Often as a mom, it's hard to tell where to draw the line with Maggie. Luckily, sometimes she gives me easy challenges.
"Mama, I want to eat my Valentines candy for breakfast."
"Hmm, let me see. NO."At this very moment, Maggie is in her room in the throes of a tantrum because I would not let her eat Smarties for breakfast. Yesterday, although we didn't give her candy, she managed to acquire her fair share at KinderCare. She brought her little stash home and decided it would make a fabulous morning treat. At first, the discussion was very civilized:
Mama, I want to save my candy for later.
I think that's great.
I want to put my lollipop in the refrigerator.
Sure, we can put it on the shelf by the jelly.
I want my other candy. I want to save it for later. I'll get my step-stool so I can get it down.
Okay, where should we put it to save it for later?
I want to hide it from you. Will you help me hide it? (She crawls under the kitchen table.) Will you help hide me with the chairs?

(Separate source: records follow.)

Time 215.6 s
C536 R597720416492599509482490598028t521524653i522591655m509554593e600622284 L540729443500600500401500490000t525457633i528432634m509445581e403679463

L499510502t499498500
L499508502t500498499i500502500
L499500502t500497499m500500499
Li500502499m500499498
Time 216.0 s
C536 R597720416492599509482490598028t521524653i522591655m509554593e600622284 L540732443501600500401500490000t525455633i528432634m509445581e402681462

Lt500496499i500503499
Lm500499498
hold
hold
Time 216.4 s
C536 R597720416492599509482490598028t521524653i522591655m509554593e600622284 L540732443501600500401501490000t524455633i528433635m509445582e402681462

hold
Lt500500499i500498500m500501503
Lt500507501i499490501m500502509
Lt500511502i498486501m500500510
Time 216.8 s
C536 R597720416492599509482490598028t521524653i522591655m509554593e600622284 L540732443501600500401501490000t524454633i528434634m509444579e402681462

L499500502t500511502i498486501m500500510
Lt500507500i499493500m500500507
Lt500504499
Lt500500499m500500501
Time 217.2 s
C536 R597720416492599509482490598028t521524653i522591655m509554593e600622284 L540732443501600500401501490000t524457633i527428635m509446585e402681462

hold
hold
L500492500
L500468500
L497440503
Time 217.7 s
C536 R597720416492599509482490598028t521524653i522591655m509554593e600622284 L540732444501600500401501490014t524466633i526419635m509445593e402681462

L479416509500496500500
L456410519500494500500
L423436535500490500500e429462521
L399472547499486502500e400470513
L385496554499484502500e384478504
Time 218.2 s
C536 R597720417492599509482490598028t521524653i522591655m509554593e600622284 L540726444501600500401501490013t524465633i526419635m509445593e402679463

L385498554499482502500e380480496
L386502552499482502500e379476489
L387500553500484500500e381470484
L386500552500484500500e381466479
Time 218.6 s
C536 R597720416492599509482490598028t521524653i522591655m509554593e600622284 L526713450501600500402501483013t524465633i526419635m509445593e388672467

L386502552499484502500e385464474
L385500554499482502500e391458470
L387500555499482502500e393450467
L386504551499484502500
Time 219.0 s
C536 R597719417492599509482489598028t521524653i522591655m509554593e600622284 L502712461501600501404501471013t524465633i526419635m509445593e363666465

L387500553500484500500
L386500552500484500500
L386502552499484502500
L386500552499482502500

Are you planning on hiding from me?
Yes.
(And it's important to point out here that Maggie's sense of time and use of words to refer to time is not really developed, so "save it for later" really means "I want to sit here and eat three wrappersful of sugar wafers while you wonder where I've gone.") So, I ask her to give it to me. Again. Again. Finally, I take the candy. AND SHE FLIPS OUT. I tell her that I realize I've just made her very angry, but my empathy quickly dissolves when her red-faced, tear-stained vitriol crosses whatever invisible mommy-line I have drawn in my head (actually, it's when I feel myself getting really angry back at her.)
"Put me down! I don't love you! Put me down! I don't want to pull it together!"
I take her to her room, where I leave her screaming and crying as if I'd just pulled her toenails out AND told her that Santa Claus is a big jolly lie.
As I've been writing this, a sweet-faced little cherub has tapped me on the back. "Mama, I stopped crying! But my eye is still a little wet. Can I have some yogurt for breakfast?"
Start to finish on this adventure, maybe 7 or 8 minutes. Not so bad.
Children need structure. Children love structure. Children crave structure.